In your Slack app configuration, go to Slash Command
, and create a new /clippy
command.
export SLACK_BOT_TOKEN=xoxb-xxxxxxx
export SLACK_APP_TOKEN=xapp-xxxxxxx
export OPENAI_API_KEY=xxxxxxx
pip3 install -r requirements.txt
python3 step1-bot.py
In Slack, a Clippy App has appeared. Send the following message in its private channel: /clippy hello world
.
In this step, you will connect your Slack command to a Langchain chain, that generates SQL queries, and send them to a database.
Use OpenAI LLM to format the result of the SQL query. The models gpt-3.5-turbo
(4k tokens) and gpt-3.5-turbo-16k
(16k tokens) are a good start.
Documentation:
- https://python.langchain.com/docs/modules/chains/popular/sqlite
- https://python.langchain.com/docs/modules/agents/toolkits/sql_database
Advanced:
- If you run this tutorial against your data warehouse, don't forget to create a read-only user. OpenAI is able to generate
DROP TABLE
queries. 😁 😘 - Limit the tables visible by your AI
- Create a custom SQL view to select the data you wish to expose
- Customize your prompt: https://github.com/hwchase17/langchain/blob/master/langchain/chains/sql_database/prompt.py
- Format your Slack response and write the SQL query in a note.
Example 1:
/clippy how many movies in 2000 ?
Final answer here: There are 53,013 movies in the year 2000.
Example 2:
/clippy count movies per year between 2010 and 2015
Final answer here: The number of movies produced per year, in descending order, are as follows:
- 2012: 164,307 movies
- 2011: 160,017 movies
- 2010: 141,703 movies
- 2013: 63,827 movies
- 2014: 3,077 movies
Example 3:
/clippy Movie titles containing "star wars". 1 movie per line.

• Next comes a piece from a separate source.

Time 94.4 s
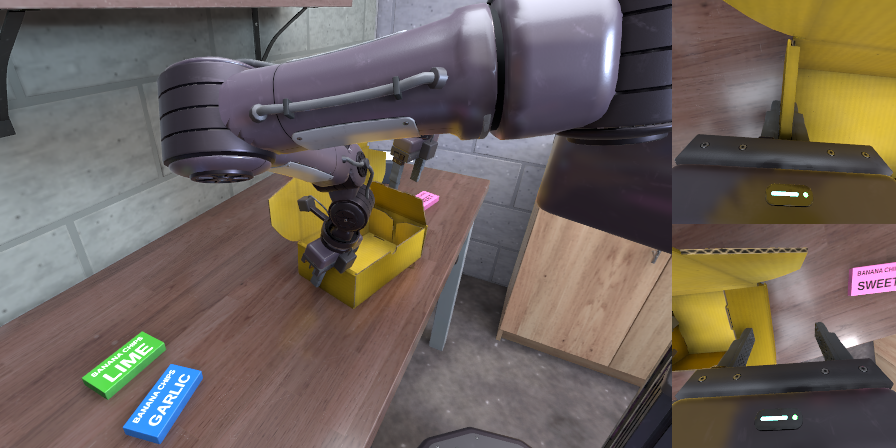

Finished chain. Star Wars: Episode IV Star Wars VII Star Wars vs Star Trek Drunk Star Wars Star Wars Original Trilogy
Now, let's build a simple question-answering bot based on the IPCC AR6 reports. The PDFs are provided in this repository. You should start with the Summary for Policymakers (SPM), then when your chain is ready, generate embeddings with the full reports!
We will use IPCC reports hosted in this repository. Cloning the repository requires git LFS:
brew install git-lfs
git lfs install
In this step, the Slack app you built above is optional. You can use step2-stdin.py
instead.
In your Langchain chain, you will need:
- a pdf loader (many loaders are available)
- a text splitter to tokenize files
- an embedding model to convert tokens into vectors (OpenAI or "sentence transformers" hosted on HuggingFace)
- an (in-memory?) vector database
- a retriever to query the vector database
- a question-answering model that will format the output
A few questions to ask:
- "What drives emissions from human activities?"
- "Comment ont évolué les émissions depuis 2010?"
- "List climate models"
- "What are the main vulnerabilities?"
Documentation:
- https://python.langchain.com/docs/use_cases/question_answering/
- https://python.langchain.com/docs/modules/chains/popular/chat_vector_db
- https://python.langchain.com/docs/modules/data_connection/document_loaders/how_to/pdf
Merge both steps 1 and 2 into a single prompt in your Slack bot. Your Langchain script should handle the right route, based on the user question.